Xie Weixin, Wang Limei, Cheng Qi, Wang Xueying, Wang Ying, Bi Hongyuan, He Bo, Feng Weixing
Institute of Intelligent System and Bioinformatics, College of Intelligent Systems Science and Engineering, Harbin Engineering University, Harbin, China.
Key Laboratory of Tropical Translational Medicine of Ministry of Education, College of Biomedical Information and Engineering, Hainan Medical University, Haikou, China.
Front Pharmacol. 2021 Apr 23;11:582470. doi: 10.3389/fphar.2020.582470. eCollection 2020.
Clinical drug-drug interactions (DDIs) have been a major cause for not only medical error but also adverse drug events (ADEs). The published literature on DDI clinical toxicity continues to grow significantly, and high-performance DDI information retrieval (IR) text mining methods are in high demand. The effectiveness of IR and its machine learning (ML) algorithm depends on the availability of a large amount of training and validation data that have been manually reviewed and annotated. In this study, we investigated how active learning (AL) might improve ML performance in clinical safety DDI IR analysis. We recognized that a direct application of AL would not address several primary challenges in DDI IR from the literature. For instance, the vast majority of abstracts in PubMed will be negative, existing positive and negative labeled samples do not represent the general sample distributions, and potentially biased samples may arise during uncertainty sampling in an AL algorithm. Therefore, we developed several novel sampling and ML schemes to improve AL performance in DDI IR analysis. In particular, random negative sampling was added as a part of AL since it has no expanse in the manual data label. We also used two ML algorithms in an AL process to differentiate random negative samples from manually labeled negative samples, and updated both the training and validation samples during the AL process to avoid or reduce biased sampling.

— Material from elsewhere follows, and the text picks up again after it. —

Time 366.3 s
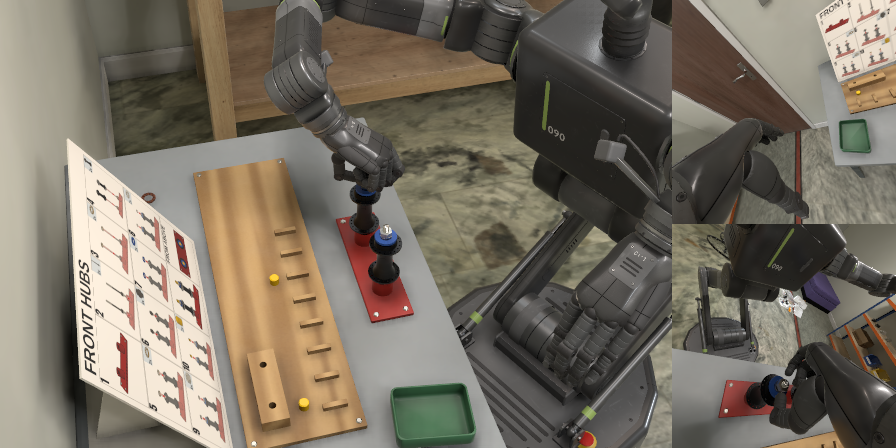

Two supervised ML algorithms, support vector machine (SVM) and logistic regression (LR), were used to investigate the consistency of our proposed AL algorithm. Because the ultimate goal of clinical safety DDI IR is to retrieve all DDI toxicity-relevant abstracts, a recall rate of 0.99 was set in developing the AL methods. When we used our newly proposed AL method with SVM, the precision in differentiating the positive samples from manually labeled negative samples improved from 0.45 in the first round to 0.83 in the second round, and the precision in differentiating the positive samples from random negative samples improved from 0.70 to 0.82 in the first and second rounds, respectively. When our proposed AL method was used with LR, the improvements in precision followed a similar trend. However, the other AL algorithms tested did not show improved precision largely because of biased samples caused by the uncertainty sampling or differences between training and validation data sets.
临床药物相互作用(DDIs)不仅是医疗差错的主要原因,也是药物不良事件(ADEs)的主要原因。关于DDI临床毒性的已发表文献仍在显著增加,因此对高性能的DDI信息检索(IR)文本挖掘方法有很高的需求。IR及其机器学习(ML)算法的有效性取决于大量经过人工审核和注释的训练及验证数据的可用性。在本研究中,我们调查了主动学习(AL)如何提高临床安全性DDI IR分析中的ML性能。我们认识到,直接应用AL并不能解决文献中DDI IR的几个主要挑战。例如,PubMed中的绝大多数摘要将为阴性,现有的阳性和阴性标记样本不能代表一般样本分布,并且在AL算法的不确定性采样过程中可能会出现潜在的偏差样本。因此,我们开发了几种新颖的采样和ML方案,以提高DDI IR分析中的AL性能。特别是,随机负采样被添加为AL的一部分,因为它在人工数据标记方面没有成本。我们还在AL过程中使用了两种ML算法,以区分随机负样本和人工标记的负样本,并在AL过程中更新训练和验证样本,以避免或减少偏差采样。使用两种监督ML算法,支持向量机(SVM)和逻辑回归(LR),来研究我们提出的AL算法的一致性。由于临床安全性DDI IR的最终目标是检索所有与DDI毒性相关的摘要,因此在开发AL方法时设定了0.99的召回率。当我们将新提出的AL方法与SVM一起使用时,区分阳性样本与人工标记阴性样本的精度从第一轮的0.45提高到第二轮的0.83,区分阳性样本与随机负样本的精度在第一轮和第二轮分别从0.70提高到0.82。当我们提出的AL方法与LR一起使用时,精度的提高遵循类似的趋势。然而,测试的其他AL算法在很大程度上没有显示出精度的提高,这主要是由于不确定性采样或训练与验证数据集之间的差异导致的偏差样本。